Recruitment trade bodies welcome response to Taylor Review on flexible working

Gig economy

Recruitment industry trade bodies have broadly welcomed proposals announced by government in their response to last summer’s Taylor Review into modern working practices.

Government plans, announced this morning, include a raft of new rights for the UK’s flexible workforce, as well as much stiffer penalties for firms that breach contracts or mistreat workers, while announcing further consultations on the future of the UK workforce.

Responding to this morning’s recommendations, Recruitment & Employment Confederation CEO Kevin Green welcomed these consultations.

Green said: “We are very pleased to see that the government is working towards more consistency and transparency around the rights and status of people working in the gig economy. This is something that is much needed to level the playing field so gig workers get the same rights as agency workers receive, such as holiday and sick pay.”

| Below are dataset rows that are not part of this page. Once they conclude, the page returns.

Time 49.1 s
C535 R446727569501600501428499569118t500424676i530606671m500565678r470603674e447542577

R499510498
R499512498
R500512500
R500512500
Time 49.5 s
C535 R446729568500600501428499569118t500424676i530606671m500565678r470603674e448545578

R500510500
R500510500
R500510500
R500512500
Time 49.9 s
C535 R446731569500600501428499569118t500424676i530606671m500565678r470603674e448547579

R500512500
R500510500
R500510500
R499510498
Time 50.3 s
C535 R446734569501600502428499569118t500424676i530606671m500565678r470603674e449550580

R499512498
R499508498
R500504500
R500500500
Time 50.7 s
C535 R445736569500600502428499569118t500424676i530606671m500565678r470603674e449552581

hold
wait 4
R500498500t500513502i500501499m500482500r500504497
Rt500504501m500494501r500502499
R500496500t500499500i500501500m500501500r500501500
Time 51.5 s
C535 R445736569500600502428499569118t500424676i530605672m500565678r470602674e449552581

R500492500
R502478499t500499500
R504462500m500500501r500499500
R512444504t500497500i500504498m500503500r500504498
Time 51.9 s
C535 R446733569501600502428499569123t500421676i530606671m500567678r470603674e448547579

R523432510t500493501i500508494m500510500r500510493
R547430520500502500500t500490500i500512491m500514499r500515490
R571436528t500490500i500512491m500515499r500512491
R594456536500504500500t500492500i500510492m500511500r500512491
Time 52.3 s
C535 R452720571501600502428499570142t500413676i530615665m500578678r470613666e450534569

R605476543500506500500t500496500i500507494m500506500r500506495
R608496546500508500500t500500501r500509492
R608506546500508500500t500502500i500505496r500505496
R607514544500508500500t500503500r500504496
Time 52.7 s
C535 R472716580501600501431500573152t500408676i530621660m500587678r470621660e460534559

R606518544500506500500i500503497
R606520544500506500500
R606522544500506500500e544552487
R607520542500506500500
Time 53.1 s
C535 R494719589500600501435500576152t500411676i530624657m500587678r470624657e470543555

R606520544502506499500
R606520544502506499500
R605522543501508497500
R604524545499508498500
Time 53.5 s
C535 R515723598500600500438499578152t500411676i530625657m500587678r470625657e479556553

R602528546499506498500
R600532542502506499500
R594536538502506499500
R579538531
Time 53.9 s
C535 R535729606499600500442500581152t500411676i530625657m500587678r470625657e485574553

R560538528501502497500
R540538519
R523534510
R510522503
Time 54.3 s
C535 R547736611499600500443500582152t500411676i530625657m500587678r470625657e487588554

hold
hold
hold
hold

But he expressed disappointment that government had not made a decision around improving the Apprenticeship Levy by turning it into a broader training levy, adding more clarity is needed on some of the points government has raised, including the definition of zero-hour contracts and if agency workers are included. 

“We also need to know when exactly people are eligible to request a contract and if additional paperwork around this will mean more bureaucracy and therefore a greater burden. In addition, the government’s reform plans should not apply only to Swedish Derogation but instead should open up all parts of the Agency Workers Regulations for review.”

Tania Bowers, general counsel at APSCo, said the organisation is “very supportive” about the government’s desire for clarity particularly on employment status and how this is aligned to tax status, workers’ rights and entitlements and the differentiation between employed, workers and self-employed. 
 
“The employment status consultation, in particular, which will be open for 16 weeks, is extremely broad, complex and ambitious. As we stressed when we gave evidence during the Taylor Review, many of our members supply independent contractors – and it is vital that working in this way remains an attractive option for highly skilled consultants who drive much of the dynamism and flexibility in the economy. 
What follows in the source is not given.